Metadata validation - Calling metadata.validate() will return a report of any invalid definitions in the metadata specification.
Upgrading - Users with the previous metadata format can easily update to the new specification using the upgrade_metadata() method.
Saving and loading - The metadata itself can easily be saved to a json file and loaded back up later.

Class and Module Names

Another major change is the renaming of our core modeling classes and modules. The name changes are meant to highlight the difference between the underlying machine learning models, and the objects responsible for the end-to-end workflow of generating synthetic data. The main name changes are as follows:

tabular -> single_table
relational -> multi_table
timeseries -> sequential
BaseTabularModel -> BaseSingleTableSynthesizer
GaussianCopula -> GaussianCopulaSynthesizer
CTGAN -> CTGANSynthesizer
TVAE -> TVAESynthesizer
CopulaGan -> CopulaGANSynthesizer
PAR -> PARSynthesizer
HMA1 -> HMASynthesizer

In SDV 1.0, synthesizers are classes that take in metadata and handle data preprocessing, model training and model sampling. This is similar to the previous BaseTabularModel in SDV <1.0.

Synthetic Data Workflow

Synthesizers in SDV 1.0 define a clear workflow for generating synthetic data.

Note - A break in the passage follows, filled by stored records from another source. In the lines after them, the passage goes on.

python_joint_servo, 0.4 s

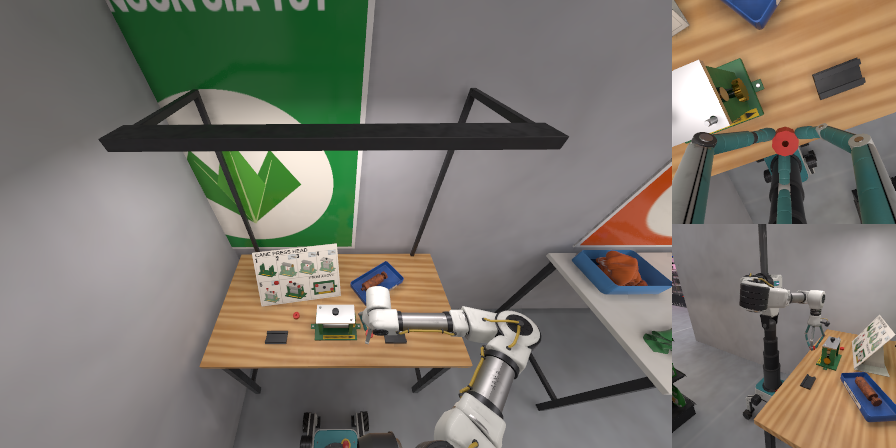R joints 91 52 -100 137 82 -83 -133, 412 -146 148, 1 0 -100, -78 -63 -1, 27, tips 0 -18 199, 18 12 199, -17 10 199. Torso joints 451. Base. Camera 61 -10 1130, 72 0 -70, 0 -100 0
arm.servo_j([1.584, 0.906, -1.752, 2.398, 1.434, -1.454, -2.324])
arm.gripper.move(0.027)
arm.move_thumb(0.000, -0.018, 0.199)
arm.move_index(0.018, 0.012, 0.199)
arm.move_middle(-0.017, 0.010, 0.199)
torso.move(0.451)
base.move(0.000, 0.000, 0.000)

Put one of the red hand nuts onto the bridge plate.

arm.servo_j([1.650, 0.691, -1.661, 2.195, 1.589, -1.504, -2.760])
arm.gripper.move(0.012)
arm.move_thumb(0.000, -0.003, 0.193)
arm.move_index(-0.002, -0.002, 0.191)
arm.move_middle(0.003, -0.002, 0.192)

Synthesizers are initialized with a metadata class.
They can then be used to transform the data and apply constraints using the synthesizer.preprocess() method. This step also validates that the data matches the provided metadata to avoid errors in fitting or sampling.
The processed data can then be fed into the underlying machine learning model using synthesizer.fit_processed_data(). (Alternatively, data can be preprocessed and fit to the model using synthesizer.fit().)
Data can then be sampled using synthesizer.sample().

Each synthesizer class also provides a series of methods to help users customize the transformations their data goes through. Read more about that here.

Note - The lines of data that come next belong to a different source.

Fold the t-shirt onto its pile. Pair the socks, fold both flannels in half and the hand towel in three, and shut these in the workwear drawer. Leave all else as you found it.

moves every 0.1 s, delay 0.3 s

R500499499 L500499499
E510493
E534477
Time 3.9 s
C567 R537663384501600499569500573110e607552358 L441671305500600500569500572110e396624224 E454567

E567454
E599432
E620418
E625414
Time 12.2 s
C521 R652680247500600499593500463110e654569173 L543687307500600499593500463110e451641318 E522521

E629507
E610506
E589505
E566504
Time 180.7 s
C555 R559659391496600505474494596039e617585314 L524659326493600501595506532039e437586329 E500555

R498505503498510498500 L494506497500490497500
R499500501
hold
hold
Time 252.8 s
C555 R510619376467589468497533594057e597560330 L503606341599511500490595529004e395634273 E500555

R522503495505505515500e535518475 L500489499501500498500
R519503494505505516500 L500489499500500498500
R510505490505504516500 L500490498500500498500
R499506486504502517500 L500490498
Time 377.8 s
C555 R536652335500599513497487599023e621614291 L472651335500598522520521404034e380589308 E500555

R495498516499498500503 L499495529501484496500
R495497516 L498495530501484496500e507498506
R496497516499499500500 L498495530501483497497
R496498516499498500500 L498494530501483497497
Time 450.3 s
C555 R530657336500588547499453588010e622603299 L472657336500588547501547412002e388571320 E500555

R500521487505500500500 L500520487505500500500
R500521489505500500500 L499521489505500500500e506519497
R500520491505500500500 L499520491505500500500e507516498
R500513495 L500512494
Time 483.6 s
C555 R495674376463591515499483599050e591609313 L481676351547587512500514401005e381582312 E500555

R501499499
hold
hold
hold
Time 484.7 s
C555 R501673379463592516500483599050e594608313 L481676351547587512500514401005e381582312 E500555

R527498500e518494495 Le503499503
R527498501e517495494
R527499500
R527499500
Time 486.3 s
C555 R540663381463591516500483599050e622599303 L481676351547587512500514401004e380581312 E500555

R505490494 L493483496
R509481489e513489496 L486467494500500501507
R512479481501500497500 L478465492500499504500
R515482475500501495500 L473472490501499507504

Notice that the preprocessing and model fitting steps can now be separated. This can be helpful if preprocessing is time consuming or if the data has been processed externally.

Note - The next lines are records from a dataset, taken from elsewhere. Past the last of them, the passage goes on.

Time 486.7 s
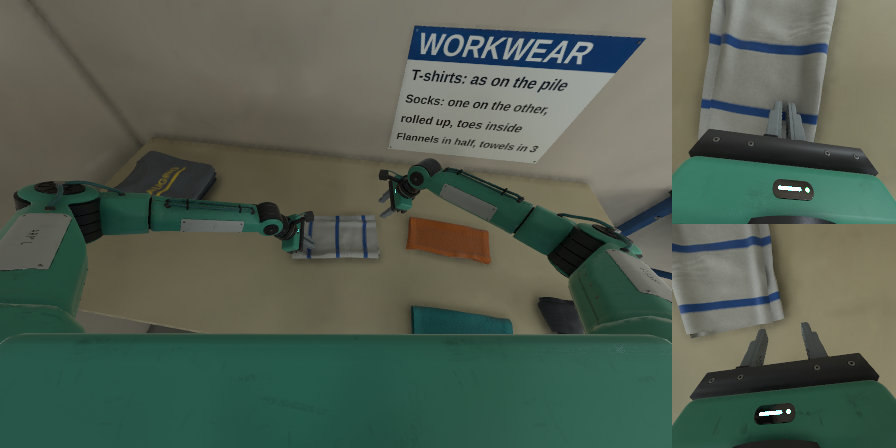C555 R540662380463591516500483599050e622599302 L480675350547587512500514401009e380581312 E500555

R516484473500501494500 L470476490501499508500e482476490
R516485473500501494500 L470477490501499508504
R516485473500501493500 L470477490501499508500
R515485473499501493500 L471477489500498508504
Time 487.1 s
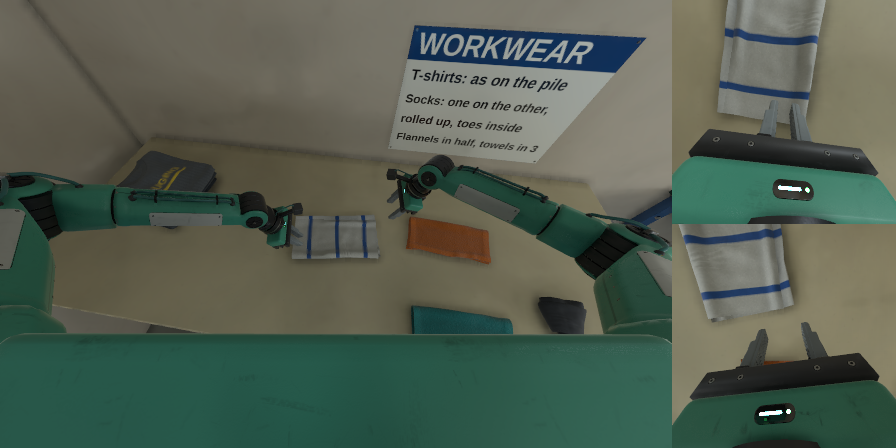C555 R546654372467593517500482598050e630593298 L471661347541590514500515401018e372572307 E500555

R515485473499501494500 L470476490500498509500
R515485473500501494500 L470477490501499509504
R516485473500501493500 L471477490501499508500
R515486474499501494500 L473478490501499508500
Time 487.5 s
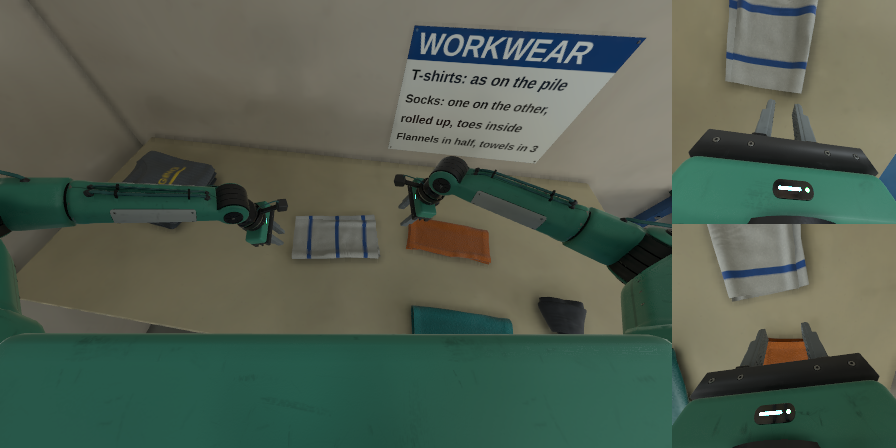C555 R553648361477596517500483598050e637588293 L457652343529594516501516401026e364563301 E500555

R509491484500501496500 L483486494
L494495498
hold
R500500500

Other Highly Requested Features

Another major addition is control over randomization. In SDV <1.0, users could set a seed to control the randomization for only some columns. In SDV 1.0, randomization is controlled for all columns. Every new call to sample generates new data, but the synthesizer's seed can be reset to the original state using synthesizer.reset_randomization(), enabling reproducibility.

SDV 1.0 adds accessibility and transparency into the transformers used for preprocessing and underlying machine learning models.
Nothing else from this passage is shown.